Lu Yao, Lu Yulan, Deng Jingyuan, Peng Hai, Lu Hui, Lu Long Jason
Shanghai Institute of Medical Genetics, Shanghai Children's Hospital, Shanghai Jiao Tong University, 24/1400 Beijing (W) Road, Shanghai 200040, People's Republic of China.
State Key Laboratory of Genetic Engineering Institute of Biostatistics, School of Life Science, Fudan University, Shanghai 200433, People's Republic of China.
Bioinformatics. 2015 Sep 15;31(18):2921-9. doi: 10.1093/bioinformatics/btv312. Epub 2015 May 22.
Genes with indispensable functions are identified as essential; however, the traditional gene-level studies of essentiality have several limitations. In this study, we characterized gene essentiality from a new perspective of protein domains, the independent structural or functional units of a polypeptide chain.
To identify such essential domains, we have developed an Expectation-Maximization (EM) algorithm-based Essential Domain Prediction (EDP) Model. With simulated datasets, the model provided convergent results given different initial values and offered accurate predictions even with noise. We then applied the EDP model to six microbial species and predicted 1879 domains to be essential in at least one species, ranging 10-23% in each species. The predicted essential domains were more conserved than either non-essential domains or essential genes.

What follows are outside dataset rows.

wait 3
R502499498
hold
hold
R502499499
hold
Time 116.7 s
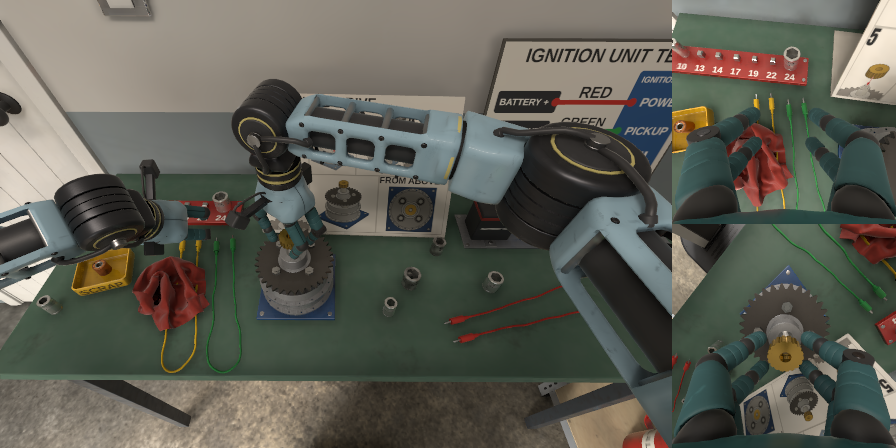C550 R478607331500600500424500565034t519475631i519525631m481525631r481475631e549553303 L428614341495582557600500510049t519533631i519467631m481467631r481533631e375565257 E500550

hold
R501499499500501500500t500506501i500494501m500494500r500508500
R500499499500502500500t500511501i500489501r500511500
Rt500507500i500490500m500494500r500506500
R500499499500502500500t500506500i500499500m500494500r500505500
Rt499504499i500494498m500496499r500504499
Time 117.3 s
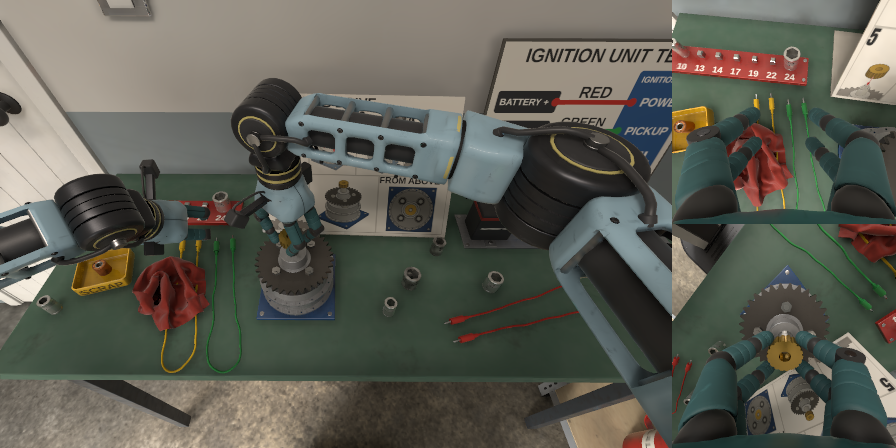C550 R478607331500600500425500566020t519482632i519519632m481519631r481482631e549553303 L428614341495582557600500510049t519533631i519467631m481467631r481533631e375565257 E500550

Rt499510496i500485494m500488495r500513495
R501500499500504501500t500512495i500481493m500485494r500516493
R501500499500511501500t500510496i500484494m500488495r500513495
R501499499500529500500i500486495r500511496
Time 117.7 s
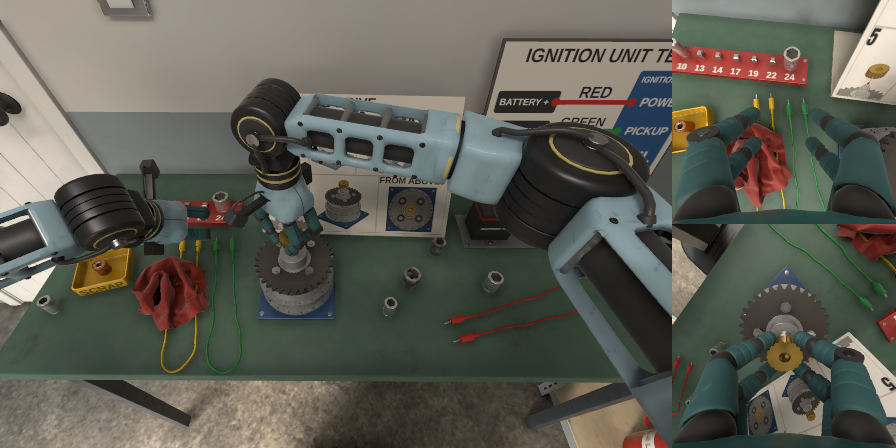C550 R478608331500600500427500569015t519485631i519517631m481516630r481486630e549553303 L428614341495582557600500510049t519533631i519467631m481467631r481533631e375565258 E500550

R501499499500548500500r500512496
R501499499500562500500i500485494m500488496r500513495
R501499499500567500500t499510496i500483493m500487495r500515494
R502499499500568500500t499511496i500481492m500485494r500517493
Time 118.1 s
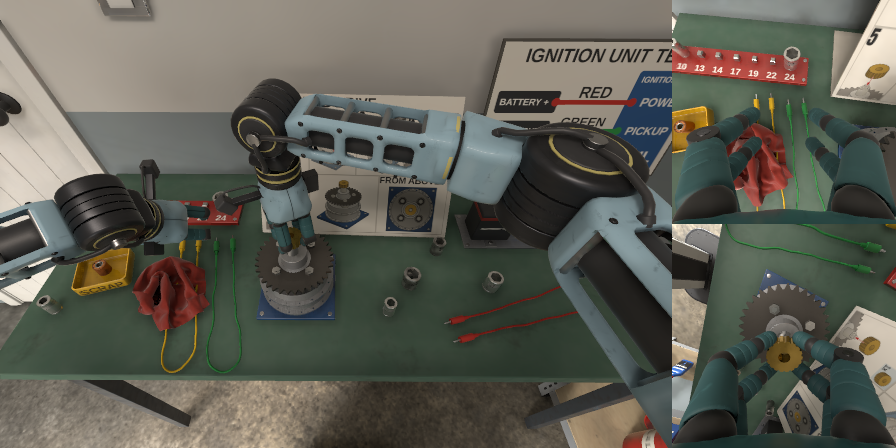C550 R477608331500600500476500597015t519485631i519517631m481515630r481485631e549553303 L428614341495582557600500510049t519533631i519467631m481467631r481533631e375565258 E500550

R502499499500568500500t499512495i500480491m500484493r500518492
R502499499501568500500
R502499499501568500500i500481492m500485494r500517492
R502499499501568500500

Comparing essential domains in prokaryotes and eukaryotes revealed an evolutionary distance consistent with that inferred from ribosomal RNA. When utilizing these essential domains to reproduce the annotation of essential genes, we received accurate results that suggest protein domains are more basic units for the essentiality of genes. Furthermore, we presented several examples to illustrate how the combination of essential and non-essential domains can lead to genes with divergent essentiality. In summary, we have described the first systematic analysis on gene essentiality on the level of domains.
huilu.bioinfo@gmail.com or Long.Lu@cchmc.org
Supplementary data are available at Bioinformatics online.
具有不可或缺功能的基因被鉴定为必需基因;然而,传统的基于基因层面的必需性研究存在若干局限性。在本研究中,我们从蛋白质结构域这一多肽链的独立结构或功能单元的新视角对基因必需性进行了表征。
为了鉴定此类必需结构域,我们开发了一种基于期望最大化(EM)算法的必需结构域预测(EDP)模型。对于模拟数据集,该模型在不同初始值下均能提供收敛结果,并且即使存在噪声也能给出准确预测。然后,我们将EDP模型应用于六种微生物物种,预测出至少在一种物种中为必需的1879个结构域,每种物种中的比例在10% - 23%之间。预测的必需结构域比非必需结构域或必需基因更为保守。比较原核生物和真核生物中的必需结构域发现,其进化距离与从核糖体RNA推断出的一致。当利用这些必需结构域来重现必需基因的注释时,我们得到了准确的结果,这表明蛋白质结构域是基因必需性的更基本单位。此外,我们给出了几个例子来说明必需结构域和非必需结构域的组合如何导致具有不同必需性的基因。总之,我们描述了首次在结构域水平上对基因必需性进行的系统分析。
huilu.bioinfo@gmail.com 或 Long.Lu@cchmc.org
补充数据可在《生物信息学》在线获取。